“Pity the man who falls and has no one to help him up!” – Ecclesiastes 4:10
“When I was younger, so much younger than today / I never needed anybody’s help in any way / But now these days are gone, I’m not so self-assured / Now I find I’ve changed my mind and opened up the doors.” That great Beatles hit Help! was going through my mind recently, as many of the Beatles’ classic songs sometimes do, except this time something struck me as the lyrics rolled through my head that “Yikes!” this song is the story of my life. Maybe it is the story of many of our lives.
To personalize the Beatle’s lyrics a bit, when I left for college many years ago I walked into my dorm room with two pieces of equipment, a new Smith-Corona electric typewriter courtesy of my parents, and a portable stereo that played LP record albums courtesy of my own savings account, high-tech equipment back in those days. Add to that pen and paper and textbooks, that is all I would need to prepare to conquer the world, and I was capable of doing it all without “anybody’s help in any way.”
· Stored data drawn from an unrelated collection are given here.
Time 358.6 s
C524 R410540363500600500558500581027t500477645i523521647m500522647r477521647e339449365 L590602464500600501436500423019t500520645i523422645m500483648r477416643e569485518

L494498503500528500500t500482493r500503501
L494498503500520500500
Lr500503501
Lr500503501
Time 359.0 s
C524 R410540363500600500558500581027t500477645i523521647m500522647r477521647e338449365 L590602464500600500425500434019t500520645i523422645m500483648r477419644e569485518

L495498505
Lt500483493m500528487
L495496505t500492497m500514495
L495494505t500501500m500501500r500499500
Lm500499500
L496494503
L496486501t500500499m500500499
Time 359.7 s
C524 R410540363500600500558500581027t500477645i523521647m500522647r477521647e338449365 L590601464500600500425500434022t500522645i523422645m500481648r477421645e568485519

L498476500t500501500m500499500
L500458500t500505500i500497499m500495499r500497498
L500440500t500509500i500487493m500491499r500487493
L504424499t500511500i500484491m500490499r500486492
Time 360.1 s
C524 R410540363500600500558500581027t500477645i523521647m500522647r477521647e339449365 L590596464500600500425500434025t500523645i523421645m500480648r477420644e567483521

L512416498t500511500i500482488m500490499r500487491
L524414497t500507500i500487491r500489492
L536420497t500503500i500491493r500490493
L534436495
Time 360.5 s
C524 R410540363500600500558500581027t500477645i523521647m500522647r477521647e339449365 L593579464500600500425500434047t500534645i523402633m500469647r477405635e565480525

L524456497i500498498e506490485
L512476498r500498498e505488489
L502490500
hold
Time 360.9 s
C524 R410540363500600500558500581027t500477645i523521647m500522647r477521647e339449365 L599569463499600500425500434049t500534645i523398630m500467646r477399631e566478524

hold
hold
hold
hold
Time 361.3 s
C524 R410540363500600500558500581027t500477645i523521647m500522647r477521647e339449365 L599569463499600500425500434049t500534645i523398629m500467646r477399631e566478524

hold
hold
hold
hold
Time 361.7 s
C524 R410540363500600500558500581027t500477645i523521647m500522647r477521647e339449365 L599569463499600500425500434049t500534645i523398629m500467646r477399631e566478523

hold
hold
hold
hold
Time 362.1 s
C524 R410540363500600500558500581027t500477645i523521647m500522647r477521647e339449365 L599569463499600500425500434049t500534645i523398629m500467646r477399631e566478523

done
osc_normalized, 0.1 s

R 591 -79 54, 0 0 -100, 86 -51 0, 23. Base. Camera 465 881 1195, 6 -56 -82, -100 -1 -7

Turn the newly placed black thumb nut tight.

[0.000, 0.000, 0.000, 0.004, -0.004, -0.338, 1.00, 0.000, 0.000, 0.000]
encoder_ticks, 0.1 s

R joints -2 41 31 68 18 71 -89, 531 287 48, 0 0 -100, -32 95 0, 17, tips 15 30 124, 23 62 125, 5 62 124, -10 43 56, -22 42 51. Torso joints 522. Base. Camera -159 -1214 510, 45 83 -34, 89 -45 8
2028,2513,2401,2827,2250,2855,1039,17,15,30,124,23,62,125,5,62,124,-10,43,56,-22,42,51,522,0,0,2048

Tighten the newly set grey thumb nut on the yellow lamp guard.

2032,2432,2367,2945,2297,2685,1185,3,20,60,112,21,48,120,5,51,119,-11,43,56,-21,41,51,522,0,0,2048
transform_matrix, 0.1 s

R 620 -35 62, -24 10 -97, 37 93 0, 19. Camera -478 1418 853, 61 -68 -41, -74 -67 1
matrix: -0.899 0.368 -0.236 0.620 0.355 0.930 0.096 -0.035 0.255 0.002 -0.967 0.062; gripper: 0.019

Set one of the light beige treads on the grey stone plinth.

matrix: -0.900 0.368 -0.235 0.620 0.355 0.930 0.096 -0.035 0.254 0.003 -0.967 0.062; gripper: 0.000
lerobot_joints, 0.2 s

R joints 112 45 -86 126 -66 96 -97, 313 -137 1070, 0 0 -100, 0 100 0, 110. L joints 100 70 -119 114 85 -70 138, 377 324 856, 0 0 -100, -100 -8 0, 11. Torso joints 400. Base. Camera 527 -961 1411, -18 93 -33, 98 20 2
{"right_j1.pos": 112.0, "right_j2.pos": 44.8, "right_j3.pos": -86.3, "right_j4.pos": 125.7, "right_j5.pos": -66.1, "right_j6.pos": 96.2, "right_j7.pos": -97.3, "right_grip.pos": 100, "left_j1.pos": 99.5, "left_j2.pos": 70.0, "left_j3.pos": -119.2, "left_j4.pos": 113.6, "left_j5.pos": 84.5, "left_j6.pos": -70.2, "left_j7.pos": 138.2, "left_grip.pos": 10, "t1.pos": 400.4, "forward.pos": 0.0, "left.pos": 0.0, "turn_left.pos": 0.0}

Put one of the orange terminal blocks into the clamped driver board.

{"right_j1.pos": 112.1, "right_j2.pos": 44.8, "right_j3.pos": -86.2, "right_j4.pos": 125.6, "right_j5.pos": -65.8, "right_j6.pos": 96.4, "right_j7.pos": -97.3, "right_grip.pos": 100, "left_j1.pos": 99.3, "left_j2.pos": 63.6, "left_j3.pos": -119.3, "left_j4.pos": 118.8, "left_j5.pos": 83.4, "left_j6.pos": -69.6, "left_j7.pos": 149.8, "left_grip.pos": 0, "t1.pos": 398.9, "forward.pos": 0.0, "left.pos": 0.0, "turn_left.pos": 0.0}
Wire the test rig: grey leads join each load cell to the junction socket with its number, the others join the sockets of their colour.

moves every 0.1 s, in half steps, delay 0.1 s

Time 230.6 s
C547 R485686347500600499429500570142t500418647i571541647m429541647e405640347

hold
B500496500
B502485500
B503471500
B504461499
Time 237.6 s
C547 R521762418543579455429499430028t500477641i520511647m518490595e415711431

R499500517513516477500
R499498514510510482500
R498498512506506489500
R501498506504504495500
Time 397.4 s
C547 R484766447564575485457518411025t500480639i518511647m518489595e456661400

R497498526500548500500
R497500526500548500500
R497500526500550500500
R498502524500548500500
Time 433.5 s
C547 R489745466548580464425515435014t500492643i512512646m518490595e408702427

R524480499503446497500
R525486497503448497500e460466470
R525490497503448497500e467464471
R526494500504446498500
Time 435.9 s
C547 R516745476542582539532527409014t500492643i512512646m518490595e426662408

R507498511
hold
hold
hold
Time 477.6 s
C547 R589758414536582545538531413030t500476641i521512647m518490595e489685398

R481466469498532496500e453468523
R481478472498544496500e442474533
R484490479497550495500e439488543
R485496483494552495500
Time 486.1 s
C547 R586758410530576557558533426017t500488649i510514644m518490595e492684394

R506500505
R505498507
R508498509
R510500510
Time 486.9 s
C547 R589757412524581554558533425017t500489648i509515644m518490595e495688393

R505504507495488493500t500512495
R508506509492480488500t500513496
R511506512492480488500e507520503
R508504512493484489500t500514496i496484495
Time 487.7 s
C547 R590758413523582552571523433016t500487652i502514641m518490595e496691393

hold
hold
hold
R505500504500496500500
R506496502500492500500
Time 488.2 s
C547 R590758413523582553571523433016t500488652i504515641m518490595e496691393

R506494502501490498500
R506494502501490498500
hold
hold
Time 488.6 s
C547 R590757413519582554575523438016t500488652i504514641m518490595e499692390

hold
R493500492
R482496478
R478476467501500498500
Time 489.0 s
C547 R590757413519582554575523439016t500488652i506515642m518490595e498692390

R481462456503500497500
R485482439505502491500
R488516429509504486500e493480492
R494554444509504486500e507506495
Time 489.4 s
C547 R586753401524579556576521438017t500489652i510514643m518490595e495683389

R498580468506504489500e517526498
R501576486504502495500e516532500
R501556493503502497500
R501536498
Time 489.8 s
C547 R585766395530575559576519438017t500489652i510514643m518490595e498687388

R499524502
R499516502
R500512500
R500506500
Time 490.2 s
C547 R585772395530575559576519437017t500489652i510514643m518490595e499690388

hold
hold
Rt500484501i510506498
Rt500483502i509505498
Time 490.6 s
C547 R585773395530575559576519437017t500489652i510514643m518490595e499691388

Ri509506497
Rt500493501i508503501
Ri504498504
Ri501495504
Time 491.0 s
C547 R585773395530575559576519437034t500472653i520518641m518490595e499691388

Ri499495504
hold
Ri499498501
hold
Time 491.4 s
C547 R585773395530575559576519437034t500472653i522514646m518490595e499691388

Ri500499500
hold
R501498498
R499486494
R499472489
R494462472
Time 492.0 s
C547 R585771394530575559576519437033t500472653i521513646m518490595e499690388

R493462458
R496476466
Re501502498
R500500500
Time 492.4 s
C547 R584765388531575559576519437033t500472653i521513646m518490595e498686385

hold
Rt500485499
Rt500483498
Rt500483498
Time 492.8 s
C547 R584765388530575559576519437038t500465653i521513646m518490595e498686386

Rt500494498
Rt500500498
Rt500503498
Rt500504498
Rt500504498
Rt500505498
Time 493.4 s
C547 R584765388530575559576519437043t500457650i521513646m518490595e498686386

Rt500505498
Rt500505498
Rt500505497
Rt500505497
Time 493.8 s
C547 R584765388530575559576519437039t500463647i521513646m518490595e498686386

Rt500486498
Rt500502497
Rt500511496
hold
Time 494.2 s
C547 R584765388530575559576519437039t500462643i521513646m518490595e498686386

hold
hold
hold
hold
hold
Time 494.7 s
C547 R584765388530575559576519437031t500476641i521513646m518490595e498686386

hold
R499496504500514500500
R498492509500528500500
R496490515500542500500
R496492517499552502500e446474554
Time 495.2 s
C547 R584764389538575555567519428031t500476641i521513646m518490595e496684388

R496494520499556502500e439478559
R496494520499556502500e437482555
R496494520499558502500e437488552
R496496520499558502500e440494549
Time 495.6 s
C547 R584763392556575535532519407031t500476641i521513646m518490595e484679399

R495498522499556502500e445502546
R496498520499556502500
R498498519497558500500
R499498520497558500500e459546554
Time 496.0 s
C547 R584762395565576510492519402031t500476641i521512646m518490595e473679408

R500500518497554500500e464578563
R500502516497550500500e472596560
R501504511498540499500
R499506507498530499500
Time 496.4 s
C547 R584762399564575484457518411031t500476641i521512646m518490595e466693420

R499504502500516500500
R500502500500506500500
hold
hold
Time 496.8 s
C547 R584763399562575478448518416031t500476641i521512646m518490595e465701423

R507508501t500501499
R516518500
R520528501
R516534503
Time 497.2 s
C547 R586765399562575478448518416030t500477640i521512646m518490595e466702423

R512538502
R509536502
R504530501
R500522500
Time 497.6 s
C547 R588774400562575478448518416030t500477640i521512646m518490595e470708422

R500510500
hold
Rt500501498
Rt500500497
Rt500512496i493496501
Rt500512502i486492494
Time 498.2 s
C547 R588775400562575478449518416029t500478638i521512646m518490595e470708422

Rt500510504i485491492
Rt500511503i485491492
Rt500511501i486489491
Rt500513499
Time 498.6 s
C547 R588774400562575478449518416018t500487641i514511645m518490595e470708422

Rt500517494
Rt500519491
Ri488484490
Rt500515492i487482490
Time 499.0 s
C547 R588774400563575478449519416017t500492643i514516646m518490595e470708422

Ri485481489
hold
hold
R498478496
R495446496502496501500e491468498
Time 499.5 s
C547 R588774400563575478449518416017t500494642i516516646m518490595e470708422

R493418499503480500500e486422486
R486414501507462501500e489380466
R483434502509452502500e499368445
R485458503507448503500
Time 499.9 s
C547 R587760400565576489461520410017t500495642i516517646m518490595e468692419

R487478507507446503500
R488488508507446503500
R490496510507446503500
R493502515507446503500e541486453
“But now these days are gone, I’m not so self-assured.” Recently, I had to buy a new laptop as mine had become slow, unreliable, and obsolete as far as Microsoft’s support system was concerned. So, even though the computer salesman assured me that all my data would transfer seamlessly to the new computer, and that everything would work just the same, when I got home I could neither locate most of my files, nor did the “newly updated” software work the same. “Help!” I cried out as I rushed back into the store – more than once. “Won’t you please, please help me?” I begged, practically on my knees.
“Now I find I’ve changed my mind and opened up the doors.” One of the greatest benefits of aging is the humility it brings with it – from believing I can single-handedly conquer the world at age eighteen to the reality in old age that I need help with the TV remote, using my smartphone to make a dinner reservation, a doctor’s appointment, or buy a movie ticket. Thanks to the kind, patient gentleman at the computer store who “helped me get my feet back on the ground” with my new computer, and to all the many other helpers out there. . . Help! Oh, how that great Beatles hit tells the story of my life!
“But pity the man who falls and has no one to help him up!”